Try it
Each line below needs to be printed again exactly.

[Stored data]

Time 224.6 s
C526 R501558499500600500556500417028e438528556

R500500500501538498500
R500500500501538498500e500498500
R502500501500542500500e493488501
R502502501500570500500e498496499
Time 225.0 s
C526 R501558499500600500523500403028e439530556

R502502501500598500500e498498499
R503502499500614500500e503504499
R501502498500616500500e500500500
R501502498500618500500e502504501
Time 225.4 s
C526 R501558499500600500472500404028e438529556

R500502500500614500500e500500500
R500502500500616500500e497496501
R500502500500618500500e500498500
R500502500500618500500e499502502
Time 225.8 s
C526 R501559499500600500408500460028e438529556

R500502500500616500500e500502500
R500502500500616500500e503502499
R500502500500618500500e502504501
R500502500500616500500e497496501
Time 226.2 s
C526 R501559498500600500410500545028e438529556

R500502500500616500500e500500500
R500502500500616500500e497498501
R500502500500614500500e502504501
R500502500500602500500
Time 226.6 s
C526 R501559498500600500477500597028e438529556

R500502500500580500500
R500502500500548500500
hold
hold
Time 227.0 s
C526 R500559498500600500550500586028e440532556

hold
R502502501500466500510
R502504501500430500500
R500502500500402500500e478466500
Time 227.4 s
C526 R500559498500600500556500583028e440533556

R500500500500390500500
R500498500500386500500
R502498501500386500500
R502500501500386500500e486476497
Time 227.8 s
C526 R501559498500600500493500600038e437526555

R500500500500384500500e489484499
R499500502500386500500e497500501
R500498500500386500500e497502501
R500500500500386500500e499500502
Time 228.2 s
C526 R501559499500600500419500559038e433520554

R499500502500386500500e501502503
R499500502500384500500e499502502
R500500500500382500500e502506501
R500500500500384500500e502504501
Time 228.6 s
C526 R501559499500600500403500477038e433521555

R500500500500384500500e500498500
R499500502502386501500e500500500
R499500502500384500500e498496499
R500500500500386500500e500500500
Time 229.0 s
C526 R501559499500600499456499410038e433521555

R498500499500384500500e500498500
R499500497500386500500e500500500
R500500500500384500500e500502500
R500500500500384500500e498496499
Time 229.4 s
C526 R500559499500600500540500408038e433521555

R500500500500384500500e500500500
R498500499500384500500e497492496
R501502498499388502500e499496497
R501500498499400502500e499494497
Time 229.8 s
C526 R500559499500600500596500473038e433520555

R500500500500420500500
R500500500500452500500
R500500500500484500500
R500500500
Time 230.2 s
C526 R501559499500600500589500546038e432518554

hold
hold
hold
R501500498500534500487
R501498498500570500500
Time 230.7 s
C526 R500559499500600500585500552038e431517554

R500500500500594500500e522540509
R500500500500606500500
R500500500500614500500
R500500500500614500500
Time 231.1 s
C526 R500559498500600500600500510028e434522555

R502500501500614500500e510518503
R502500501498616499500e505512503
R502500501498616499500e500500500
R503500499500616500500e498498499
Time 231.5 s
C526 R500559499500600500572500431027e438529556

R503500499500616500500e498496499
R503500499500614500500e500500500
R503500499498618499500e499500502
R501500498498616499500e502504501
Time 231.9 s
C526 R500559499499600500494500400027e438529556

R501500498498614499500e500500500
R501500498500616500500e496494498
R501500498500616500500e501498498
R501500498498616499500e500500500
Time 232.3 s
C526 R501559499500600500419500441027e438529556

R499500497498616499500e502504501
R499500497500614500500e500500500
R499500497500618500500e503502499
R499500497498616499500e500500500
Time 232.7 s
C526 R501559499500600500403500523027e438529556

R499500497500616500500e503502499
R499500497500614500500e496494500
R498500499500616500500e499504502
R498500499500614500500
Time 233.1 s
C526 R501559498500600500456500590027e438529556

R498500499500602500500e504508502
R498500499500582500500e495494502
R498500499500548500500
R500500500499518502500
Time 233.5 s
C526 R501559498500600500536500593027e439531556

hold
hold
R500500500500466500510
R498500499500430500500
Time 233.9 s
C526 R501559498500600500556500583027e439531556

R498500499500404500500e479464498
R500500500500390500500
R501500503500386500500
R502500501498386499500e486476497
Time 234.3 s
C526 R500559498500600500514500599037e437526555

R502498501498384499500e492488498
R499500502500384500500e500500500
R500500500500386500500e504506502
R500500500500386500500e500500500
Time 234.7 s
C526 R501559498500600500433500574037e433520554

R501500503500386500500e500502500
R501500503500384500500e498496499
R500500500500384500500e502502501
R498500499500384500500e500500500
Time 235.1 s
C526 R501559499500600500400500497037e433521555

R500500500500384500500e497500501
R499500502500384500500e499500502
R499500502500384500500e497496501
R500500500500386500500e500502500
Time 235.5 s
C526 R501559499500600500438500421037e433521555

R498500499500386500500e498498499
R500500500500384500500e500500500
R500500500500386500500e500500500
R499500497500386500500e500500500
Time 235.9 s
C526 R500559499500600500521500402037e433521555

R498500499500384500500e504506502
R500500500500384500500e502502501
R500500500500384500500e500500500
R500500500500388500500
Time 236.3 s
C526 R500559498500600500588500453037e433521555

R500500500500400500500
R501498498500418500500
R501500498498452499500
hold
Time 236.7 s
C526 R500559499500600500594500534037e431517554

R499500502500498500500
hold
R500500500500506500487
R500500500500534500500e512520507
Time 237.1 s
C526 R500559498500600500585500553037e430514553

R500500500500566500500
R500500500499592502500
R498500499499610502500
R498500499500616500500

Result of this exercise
Time 224.6 s
C526 R501558499500600500556500417028e438528556

R500500500501538498500
R500500500501538498500e500498500
R502500501500542500500e493488501
R502502501500570500500e498496499
Time 225.0 s
C526 R501558499500600500523500403028e439530556

R502502501500598500500e498498499
R503502499500614500500e503504499
R501502498500616500500e500500500
R501502498500618500500e502504501
Time 225.4 s
C526 R501558499500600500472500404028e438529556

R500502500500614500500e500500500
R500502500500616500500e497496501
R500502500500618500500e500498500
R500502500500618500500e499502502
Time 225.8 s
C526 R501559499500600500408500460028e438529556

R500502500500616500500e500502500
R500502500500616500500e503502499
R500502500500618500500e502504501
R500502500500616500500e497496501
Time 226.2 s
C526 R501559498500600500410500545028e438529556

R500502500500616500500e500500500
R500502500500616500500e497498501
R500502500500614500500e502504501
R500502500500602500500
Time 226.6 s
C526 R501559498500600500477500597028e438529556

R500502500500580500500
R500502500500548500500
hold
hold
Time 227.0 s
C526 R500559498500600500550500586028e440532556

hold
R502502501500466500510
R502504501500430500500
R500502500500402500500e478466500
Time 227.4 s
C526 R500559498500600500556500583028e440533556

R500500500500390500500
R500498500500386500500
R502498501500386500500
R502500501500386500500e486476497
Time 227.8 s
C526 R501559498500600500493500600038e437526555

R500500500500384500500e489484499
R499500502500386500500e497500501
R500498500500386500500e497502501
R500500500500386500500e499500502
Time 228.2 s
C526 R501559499500600500419500559038e433520554

R499500502500386500500e501502503
R499500502500384500500e499502502
R500500500500382500500e502506501
R500500500500384500500e502504501
Time 228.6 s
C526 R501559499500600500403500477038e433521555

R500500500500384500500e500498500
R499500502502386501500e500500500
R499500502500384500500e498496499
R500500500500386500500e500500500
Time 229.0 s
C526 R501559499500600499456499410038e433521555

R498500499500384500500e500498500
R499500497500386500500e500500500
R500500500500384500500e500502500
R500500500500384500500e498496499
Time 229.4 s
C526 R500559499500600500540500408038e433521555

R500500500500384500500e500500500
R498500499500384500500e497492496
R501502498499388502500e499496497
R501500498499400502500e499494497
Time 229.8 s
C526 R500559499500600500596500473038e433520555

R500500500500420500500
R500500500500452500500
R500500500500484500500
R500500500
Time 230.2 s
C526 R501559499500600500589500546038e432518554

hold
hold
hold
R501500498500534500487
R501498498500570500500
Time 230.7 s
C526 R500559499500600500585500552038e431517554

R500500500500594500500e522540509
R500500500500606500500
R500500500500614500500
R500500500500614500500
Time 231.1 s
C526 R500559498500600500600500510028e434522555

R502500501500614500500e510518503
R502500501498616499500e505512503
R502500501498616499500e500500500
R503500499500616500500e498498499
Time 231.5 s
C526 R500559499500600500572500431027e438529556

R503500499500616500500e498496499
R503500499500614500500e500500500
R503500499498618499500e499500502
R501500498498616499500e502504501
Time 231.9 s
C526 R500559499499600500494500400027e438529556

R501500498498614499500e500500500
R501500498500616500500e496494498
R501500498500616500500e501498498
R501500498498616499500e500500500
Time 232.3 s
C526 R501559499500600500419500441027e438529556

R499500497498616499500e502504501
R499500497500614500500e500500500
R499500497500618500500e503502499
R499500497498616499500e500500500
Time 232.7 s
C526 R501559499500600500403500523027e438529556

R499500497500616500500e503502499
R499500497500614500500e496494500
R498500499500616500500e499504502
R498500499500614500500
Time 233.1 s
C526 R501559498500600500456500590027e438529556

R498500499500602500500e504508502
R498500499500582500500e495494502
R498500499500548500500
R500500500499518502500
Time 233.5 s
C526 R501559498500600500536500593027e439531556

hold
hold
R500500500500466500510
R498500499500430500500
Time 233.9 s
C526 R501559498500600500556500583027e439531556

R498500499500404500500e479464498
R500500500500390500500
R501500503500386500500
R502500501498386499500e486476497
Time 234.3 s
C526 R500559498500600500514500599037e437526555

R502498501498384499500e492488498
R499500502500384500500e500500500
R500500500500386500500e504506502
R500500500500386500500e500500500
Time 234.7 s
C526 R501559498500600500433500574037e433520554

R501500503500386500500e500502500
R501500503500384500500e498496499
R500500500500384500500e502502501
R498500499500384500500e500500500
Time 235.1 s
C526 R501559499500600500400500497037e433521555

R500500500500384500500e497500501
R499500502500384500500e499500502
R499500502500384500500e497496501
R500500500500386500500e500502500
Time 235.5 s
C526 R501559499500600500438500421037e433521555

R498500499500386500500e498498499
R500500500500384500500e500500500
R500500500500386500500e500500500
R499500497500386500500e500500500
Time 235.9 s
C526 R500559499500600500521500402037e433521555

R498500499500384500500e504506502
R500500500500384500500e502502501
R500500500500384500500e500500500
R500500500500388500500
Time 236.3 s
C526 R500559498500600500588500453037e433521555

R500500500500400500500
R501498498500418500500
R501500498498452499500
hold
Time 236.7 s
C526 R500559499500600500594500534037e431517554

R499500502500498500500
hold
R500500500500506500487
R500500500500534500500e512520507
Time 237.1 s
C526 R500559498500600500585500553037e430514553

R500500500500566500500
R500500500499592502500
R498500499499610502500
R498500499500616500500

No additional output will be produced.